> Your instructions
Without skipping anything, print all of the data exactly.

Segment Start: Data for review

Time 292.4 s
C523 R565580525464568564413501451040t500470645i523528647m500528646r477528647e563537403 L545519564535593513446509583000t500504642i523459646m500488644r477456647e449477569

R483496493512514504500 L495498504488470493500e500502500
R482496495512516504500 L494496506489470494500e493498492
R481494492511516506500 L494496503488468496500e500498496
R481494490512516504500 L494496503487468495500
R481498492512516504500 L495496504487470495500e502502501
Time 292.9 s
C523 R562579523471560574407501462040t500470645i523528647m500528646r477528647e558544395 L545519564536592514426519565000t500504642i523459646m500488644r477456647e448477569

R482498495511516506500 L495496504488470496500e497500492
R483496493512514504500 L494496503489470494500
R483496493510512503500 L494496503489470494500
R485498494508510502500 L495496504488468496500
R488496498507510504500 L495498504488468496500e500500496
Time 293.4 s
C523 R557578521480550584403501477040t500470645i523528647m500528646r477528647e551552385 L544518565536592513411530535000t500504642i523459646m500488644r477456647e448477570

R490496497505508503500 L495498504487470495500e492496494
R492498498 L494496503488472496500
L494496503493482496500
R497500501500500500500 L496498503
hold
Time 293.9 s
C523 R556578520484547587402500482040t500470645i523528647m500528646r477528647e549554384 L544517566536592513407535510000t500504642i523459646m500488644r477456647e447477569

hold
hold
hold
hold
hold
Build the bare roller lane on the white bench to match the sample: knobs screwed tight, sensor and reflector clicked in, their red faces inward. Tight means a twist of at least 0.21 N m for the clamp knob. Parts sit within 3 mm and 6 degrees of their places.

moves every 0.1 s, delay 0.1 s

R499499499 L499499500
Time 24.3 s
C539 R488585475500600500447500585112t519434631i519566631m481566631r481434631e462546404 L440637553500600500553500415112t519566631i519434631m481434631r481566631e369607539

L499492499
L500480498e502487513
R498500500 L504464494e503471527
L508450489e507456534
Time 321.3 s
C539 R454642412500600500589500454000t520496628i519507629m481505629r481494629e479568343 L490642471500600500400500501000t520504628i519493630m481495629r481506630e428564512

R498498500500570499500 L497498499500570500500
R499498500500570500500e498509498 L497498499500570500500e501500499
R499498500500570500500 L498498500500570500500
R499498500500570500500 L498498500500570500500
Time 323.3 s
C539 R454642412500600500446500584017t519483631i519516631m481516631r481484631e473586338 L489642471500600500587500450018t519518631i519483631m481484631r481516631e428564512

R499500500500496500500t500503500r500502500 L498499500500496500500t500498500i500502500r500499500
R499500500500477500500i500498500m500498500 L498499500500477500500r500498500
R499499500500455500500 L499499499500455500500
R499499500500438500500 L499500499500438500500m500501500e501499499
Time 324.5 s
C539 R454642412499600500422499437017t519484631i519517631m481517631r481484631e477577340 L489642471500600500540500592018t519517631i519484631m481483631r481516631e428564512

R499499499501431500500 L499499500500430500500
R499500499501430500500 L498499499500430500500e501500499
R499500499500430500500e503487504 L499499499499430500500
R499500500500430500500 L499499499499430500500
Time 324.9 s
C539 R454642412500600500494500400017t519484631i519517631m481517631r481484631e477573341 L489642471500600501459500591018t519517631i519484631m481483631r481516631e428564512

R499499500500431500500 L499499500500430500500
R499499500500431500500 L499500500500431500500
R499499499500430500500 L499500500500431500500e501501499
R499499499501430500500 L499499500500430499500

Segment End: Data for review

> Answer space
Time 292.4 s
C523 R565580525464568564413501451040t500470645i523528647m500528646r477528647e563537403 L545519564535593513446509583000t500504642i523459646m500488644r477456647e449477569

R483496493512514504500 L495498504488470493500e500502500
R482496495512516504500 L494496506489470494500e493498492
R481494492511516506500 L494496503488468496500e500498496
R481494490512516504500 L494496503487468495500
R481498492512516504500 L495496504487470495500e502502501
Time 292.9 s
C523 R562579523471560574407501462040t500470645i523528647m500528646r477528647e558544395 L545519564536592514426519565000t500504642i523459646m500488644r477456647e448477569

R482498495511516506500 L495496504488470496500e497500492
R483496493512514504500 L494496503489470494500
R483496493510512503500 L494496503489470494500
R485498494508510502500 L495496504488468496500
R488496498507510504500 L495498504488468496500e500500496
Time 293.4 s
C523 R557578521480550584403501477040t500470645i523528647m500528646r477528647e551552385 L544518565536592513411530535000t500504642i523459646m500488644r477456647e448477570

R490496497505508503500 L495498504487470495500e492496494
R492498498 L494496503488472496500
L494496503493482496500
R497500501500500500500 L496498503
hold
Time 293.9 s
C523 R556578520484547587402500482040t500470645i523528647m500528646r477528647e549554384 L544517566536592513407535510000t500504642i523459646m500488644r477456647e447477569

hold
hold
hold
hold
hold
Build the bare roller lane on the white bench to match the sample: knobs screwed tight, sensor and reflector clicked in, their red faces inward. Tight means a twist of at least 0.21 N m for the clamp knob. Parts sit within 3 mm and 6 degrees of their places.

moves every 0.1 s, delay 0.1 s

R499499499 L499499500
Time 24.3 s
C539 R488585475500600500447500585112t519434631i519566631m481566631r481434631e462546404 L440637553500600500553500415112t519566631i519434631m481434631r481566631e369607539

L499492499
L500480498e502487513
R498500500 L504464494e503471527
L508450489e507456534
Time 321.3 s
C539 R454642412500600500589500454000t520496628i519507629m481505629r481494629e479568343 L490642471500600500400500501000t520504628i519493630m481495629r481506630e428564512

R498498500500570499500 L497498499500570500500
R499498500500570500500e498509498 L497498499500570500500e501500499
R499498500500570500500 L498498500500570500500
R499498500500570500500 L498498500500570500500
Time 323.3 s
C539 R454642412500600500446500584017t519483631i519516631m481516631r481484631e473586338 L489642471500600500587500450018t519518631i519483631m481484631r481516631e428564512

R499500500500496500500t500503500r500502500 L498499500500496500500t500498500i500502500r500499500
R499500500500477500500i500498500m500498500 L498499500500477500500r500498500
R499499500500455500500 L499499499500455500500
R499499500500438500500 L499500499500438500500m500501500e501499499
Time 324.5 s
C539 R454642412499600500422499437017t519484631i519517631m481517631r481484631e477577340 L489642471500600500540500592018t519517631i519484631m481483631r481516631e428564512

R499499499501431500500 L499499500500430500500
R499500499501430500500 L498499499500430500500e501500499
R499500499500430500500e503487504 L499499499499430500500
R499500500500430500500 L499499499499430500500
Time 324.9 s
C539 R454642412500600500494500400017t519484631i519517631m481517631r481484631e477573341 L489642471500600501459500591018t519517631i519484631m481483631r481516631e428564512

R499499500500431500500 L499499500500430500500
R499499500500431500500 L499500500500431500500
R499499499500430500500 L499500500500431500500e501501499
R499499499501430500500 L499499500500430499500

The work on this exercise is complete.